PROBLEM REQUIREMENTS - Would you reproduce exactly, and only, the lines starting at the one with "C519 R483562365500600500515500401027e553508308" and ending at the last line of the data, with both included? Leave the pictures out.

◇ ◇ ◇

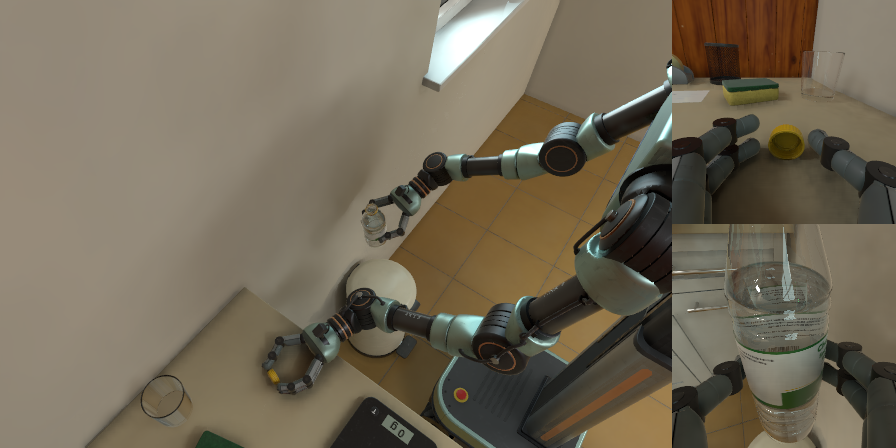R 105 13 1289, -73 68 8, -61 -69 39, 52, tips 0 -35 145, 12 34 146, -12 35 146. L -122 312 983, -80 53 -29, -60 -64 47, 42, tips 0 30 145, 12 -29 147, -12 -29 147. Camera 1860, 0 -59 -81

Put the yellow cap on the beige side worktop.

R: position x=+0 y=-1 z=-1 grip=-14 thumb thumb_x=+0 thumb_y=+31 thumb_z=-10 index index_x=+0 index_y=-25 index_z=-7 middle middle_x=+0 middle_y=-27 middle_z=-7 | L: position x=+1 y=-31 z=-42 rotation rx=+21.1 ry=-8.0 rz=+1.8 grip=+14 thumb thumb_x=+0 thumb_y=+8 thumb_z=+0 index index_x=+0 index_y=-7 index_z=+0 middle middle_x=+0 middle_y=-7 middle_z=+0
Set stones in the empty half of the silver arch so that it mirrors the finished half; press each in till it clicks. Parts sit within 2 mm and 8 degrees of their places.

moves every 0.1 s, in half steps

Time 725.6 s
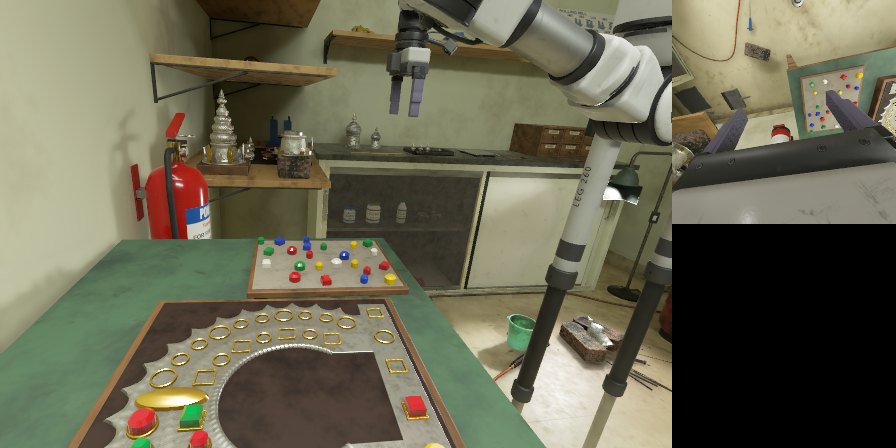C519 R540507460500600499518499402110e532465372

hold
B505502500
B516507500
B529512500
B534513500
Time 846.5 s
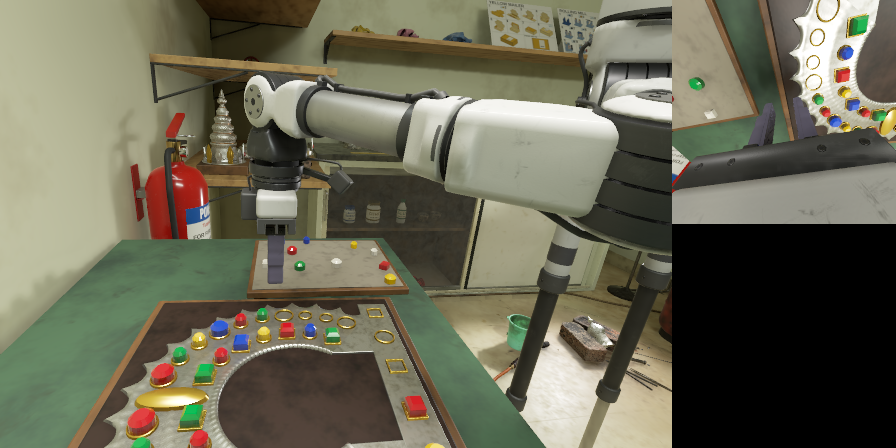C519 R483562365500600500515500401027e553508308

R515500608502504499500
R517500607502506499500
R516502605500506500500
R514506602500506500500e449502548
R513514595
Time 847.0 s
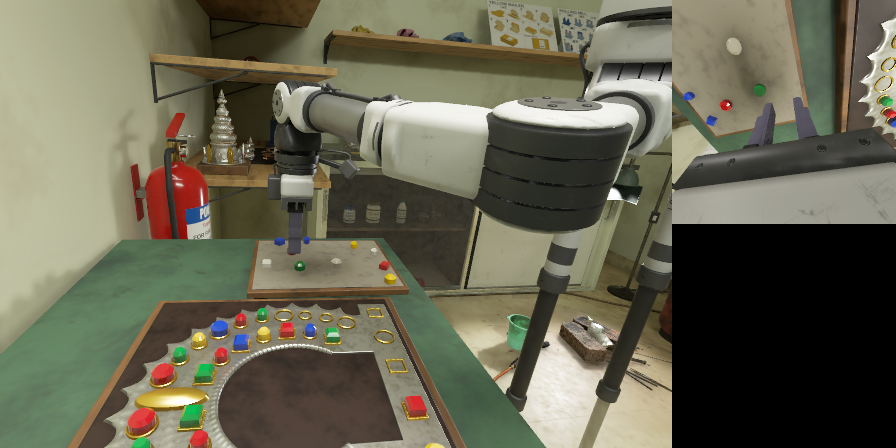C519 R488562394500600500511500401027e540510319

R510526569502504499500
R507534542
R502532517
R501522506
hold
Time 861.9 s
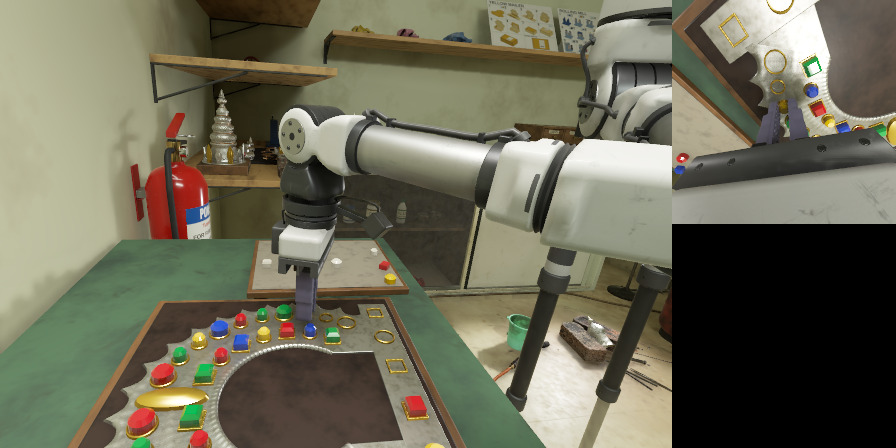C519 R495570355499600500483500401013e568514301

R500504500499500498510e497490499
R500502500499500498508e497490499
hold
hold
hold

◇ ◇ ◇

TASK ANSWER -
C519 R483562365500600500515500401027e553508308

R515500608502504499500
R517500607502506499500
R516502605500506500500
R514506602500506500500e449502548
R513514595
Time 847.0 s
C519 R488562394500600500511500401027e540510319

R510526569502504499500
R507534542
R502532517
R501522506
hold
Time 861.9 s
C519 R495570355499600500483500401013e568514301

R500504500499500498510e497490499
R500502500499500498508e497490499
hold
hold
hold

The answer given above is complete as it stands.